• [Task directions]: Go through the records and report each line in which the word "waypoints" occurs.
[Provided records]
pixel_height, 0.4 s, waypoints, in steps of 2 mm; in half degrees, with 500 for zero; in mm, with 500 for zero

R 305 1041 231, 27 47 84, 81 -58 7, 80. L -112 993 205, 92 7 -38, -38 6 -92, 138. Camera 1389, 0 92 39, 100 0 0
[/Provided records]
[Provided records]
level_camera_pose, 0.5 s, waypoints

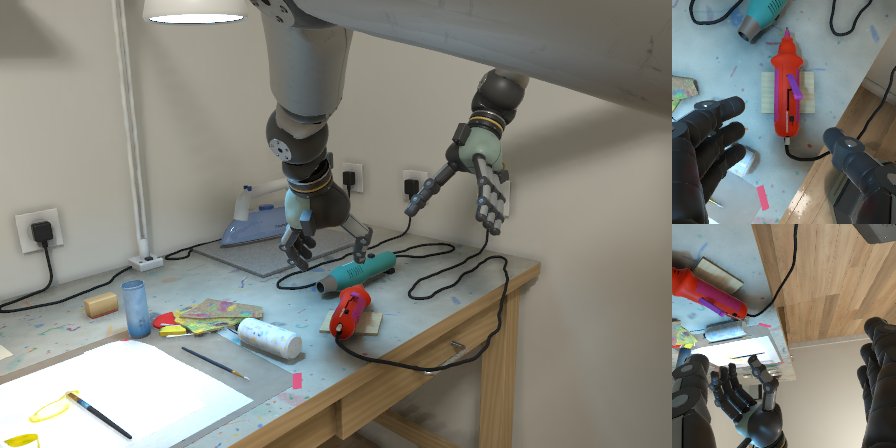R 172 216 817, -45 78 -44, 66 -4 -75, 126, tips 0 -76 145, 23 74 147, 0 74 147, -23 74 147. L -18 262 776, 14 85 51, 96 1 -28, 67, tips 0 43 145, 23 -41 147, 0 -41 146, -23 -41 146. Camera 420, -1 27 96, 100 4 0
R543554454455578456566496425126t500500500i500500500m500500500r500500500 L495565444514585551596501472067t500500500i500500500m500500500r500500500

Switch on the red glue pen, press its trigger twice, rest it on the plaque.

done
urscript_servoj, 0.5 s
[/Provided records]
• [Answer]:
pixel_height, 0.4 s, waypoints, in steps of 2 mm; in half degrees, with 500 for zero; in mm, with 500 for zero
level_camera_pose, 0.5 s, waypoints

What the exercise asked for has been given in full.